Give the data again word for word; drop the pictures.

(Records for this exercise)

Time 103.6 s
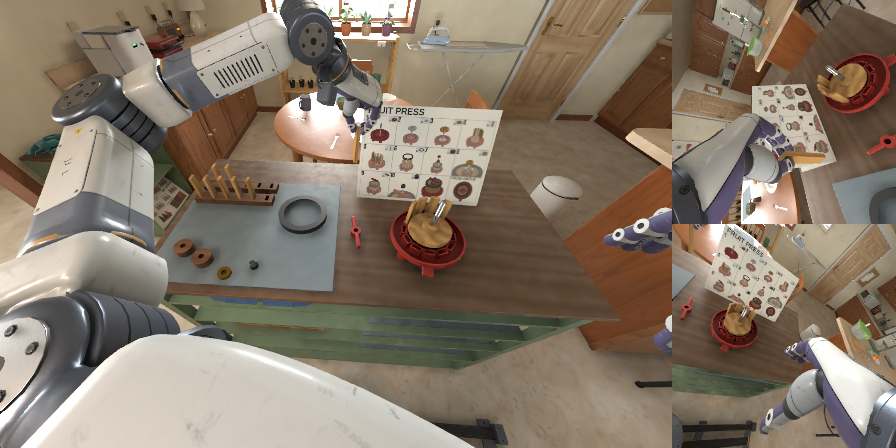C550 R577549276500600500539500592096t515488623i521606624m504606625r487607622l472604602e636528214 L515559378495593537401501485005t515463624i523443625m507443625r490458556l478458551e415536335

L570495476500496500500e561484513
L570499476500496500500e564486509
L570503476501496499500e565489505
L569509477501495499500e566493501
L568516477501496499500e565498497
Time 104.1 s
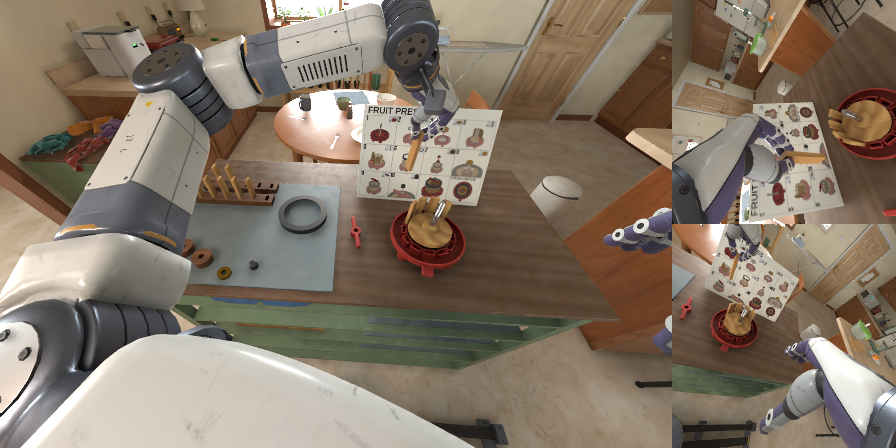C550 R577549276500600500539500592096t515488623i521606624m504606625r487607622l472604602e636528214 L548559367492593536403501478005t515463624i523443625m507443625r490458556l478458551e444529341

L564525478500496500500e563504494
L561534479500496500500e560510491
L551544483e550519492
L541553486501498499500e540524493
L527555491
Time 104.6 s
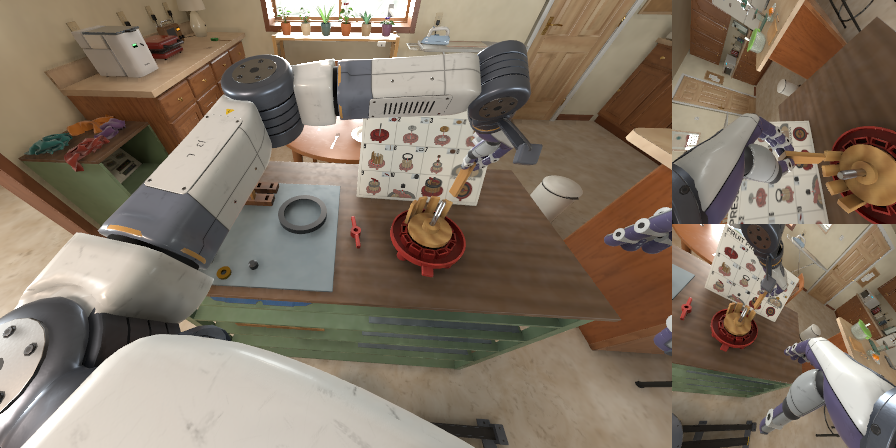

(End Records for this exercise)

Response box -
Time 103.6 s
C550 R577549276500600500539500592096t515488623i521606624m504606625r487607622l472604602e636528214 L515559378495593537401501485005t515463624i523443625m507443625r490458556l478458551e415536335

L570495476500496500500e561484513
L570499476500496500500e564486509
L570503476501496499500e565489505
L569509477501495499500e566493501
L568516477501496499500e565498497
Time 104.1 s
C550 R577549276500600500539500592096t515488623i521606624m504606625r487607622l472604602e636528214 L548559367492593536403501478005t515463624i523443625m507443625r490458556l478458551e444529341

L564525478500496500500e563504494
L561534479500496500500e560510491
L551544483e550519492
L541553486501498499500e540524493
L527555491
Time 104.6 s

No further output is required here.